At least 76 people have died and dozens remain missing after a boat packed with mostly Ethiopian migrants capsized off the coast of Yemen, officials said Monday, marking the latest deadly incident on one of the world’s most perilous migration routes.
Yemeni security officials confirmed that 76 bodies had been recovered and 32 survivors rescued following the shipwreck in the Gulf of Aden.
The U.N. International Organization for Migration said the vessel was carrying 157 people when it went down near Abyan province in southern Yemen.
The area is a well-known landing point for smugglers ferrying migrants from the Horn of Africa who hope to reach wealthier Gulf nations in search of work and safety.
Several survivors were transported to the port city of Aden, just west of Abyan, according to a Yemeni security source.
The U.N. migration agency earlier gave a toll of at least 68 dead.
The IOM’s chief of mission in Yemen, Abdusattor Esoev, told Agence France-Presse (AFP) that “the fate of the missing is still unknown.”

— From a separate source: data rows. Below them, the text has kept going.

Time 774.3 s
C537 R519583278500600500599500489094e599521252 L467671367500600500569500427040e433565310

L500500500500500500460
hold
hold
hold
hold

Despite the civil war that has ravaged Yemen since 2014, the impoverished country has remained a key transit point for irregular migration, particularly from Ethiopia, which itself has been roiled by ethnic conflict.
Each year, thousands brave the so-called Eastern Route from Djibouti to Yemen across the Red Sea, in hopes of eventually reaching oil-rich Gulf countries such as Saudi Arabia and the United Arab Emirates.

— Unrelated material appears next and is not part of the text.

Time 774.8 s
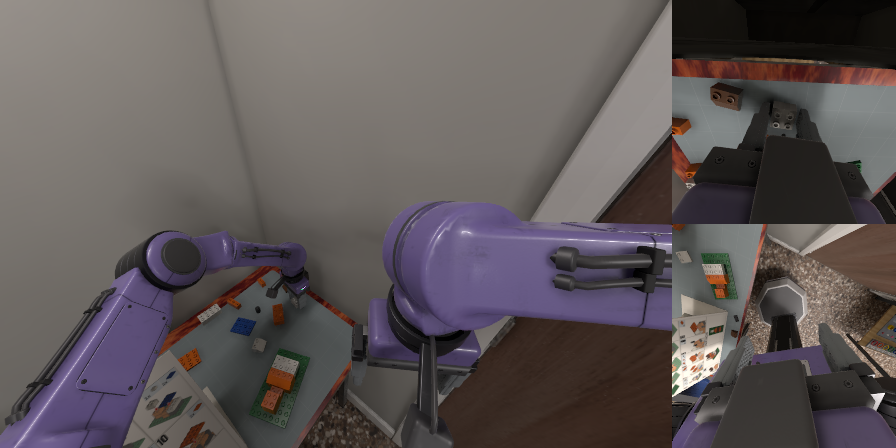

The IOM recorded at least 558 deaths on the Red Sea route last year, including 462 from boat accidents.
Last month, at least eight people died after smugglers forced migrants to disembark from a boat in the Red Sea, according to the U.N. migration agency.

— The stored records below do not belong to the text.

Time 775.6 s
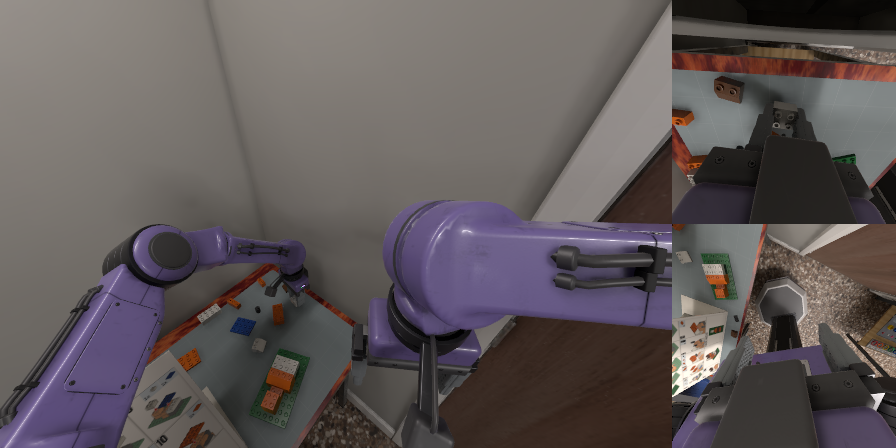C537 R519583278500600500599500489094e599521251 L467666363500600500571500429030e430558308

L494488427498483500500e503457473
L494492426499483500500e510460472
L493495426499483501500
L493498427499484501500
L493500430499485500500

The vessel that sank off Abyan was carrying mostly Ethiopian migrants, according to the province’s security directorate and an IOM source.
Yemeni security forces were conducting operations to recover a “significant” number of bodies, the Abyan directorate said Sunday.
On their way to the Gulf, migrants cross the Bab al-Mandab Strait, the narrow waterway at the mouth of the Red Sea that is a major route for international trade, as well as for migration and human trafficking.
Once in war-torn Yemen – the Arabian Peninsula’s poorest country – migrants often face further threats to their safety.
The IOM says tens of thousands of migrants have become stranded in Yemen and suffer abuse and exploitation during their journeys.
In April, more than 60 people were killed in a strike blamed on the U.S. that hit a migrant detention center in Yemen, according to the Houthi rebels, who control much of the country.
The wealthy Gulf monarchies host significant populations of foreign workers from South Asia and Africa.